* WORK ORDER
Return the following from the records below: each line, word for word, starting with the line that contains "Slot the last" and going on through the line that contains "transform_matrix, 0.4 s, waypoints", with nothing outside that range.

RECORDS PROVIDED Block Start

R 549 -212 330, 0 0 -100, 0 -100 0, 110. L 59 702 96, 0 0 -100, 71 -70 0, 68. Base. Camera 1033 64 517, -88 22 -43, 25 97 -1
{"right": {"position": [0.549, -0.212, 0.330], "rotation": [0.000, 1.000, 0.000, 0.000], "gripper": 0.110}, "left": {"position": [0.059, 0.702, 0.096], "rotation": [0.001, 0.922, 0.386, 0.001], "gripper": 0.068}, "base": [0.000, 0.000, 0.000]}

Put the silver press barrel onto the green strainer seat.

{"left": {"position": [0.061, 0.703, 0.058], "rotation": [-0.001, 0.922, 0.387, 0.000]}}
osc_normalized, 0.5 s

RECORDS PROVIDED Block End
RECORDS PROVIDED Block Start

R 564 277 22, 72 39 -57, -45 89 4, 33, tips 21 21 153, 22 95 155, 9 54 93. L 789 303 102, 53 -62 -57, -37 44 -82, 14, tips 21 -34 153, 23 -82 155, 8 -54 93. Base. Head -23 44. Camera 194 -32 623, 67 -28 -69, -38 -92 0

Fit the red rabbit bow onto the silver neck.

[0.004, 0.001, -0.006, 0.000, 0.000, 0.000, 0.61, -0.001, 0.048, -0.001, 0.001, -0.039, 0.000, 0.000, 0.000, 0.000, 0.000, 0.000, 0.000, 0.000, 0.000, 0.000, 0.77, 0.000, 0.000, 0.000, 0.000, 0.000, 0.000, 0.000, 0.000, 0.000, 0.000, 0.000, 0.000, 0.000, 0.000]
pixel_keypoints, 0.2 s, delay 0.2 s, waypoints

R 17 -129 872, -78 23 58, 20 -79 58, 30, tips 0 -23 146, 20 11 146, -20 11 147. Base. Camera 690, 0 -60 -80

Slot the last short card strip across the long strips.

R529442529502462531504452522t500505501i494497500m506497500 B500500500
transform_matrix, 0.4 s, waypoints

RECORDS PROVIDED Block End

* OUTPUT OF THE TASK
Slot the last short card strip across the long strips.

R529442529502462531504452522t500505501i494497500m506497500 B500500500
transform_matrix, 0.4 s, waypoints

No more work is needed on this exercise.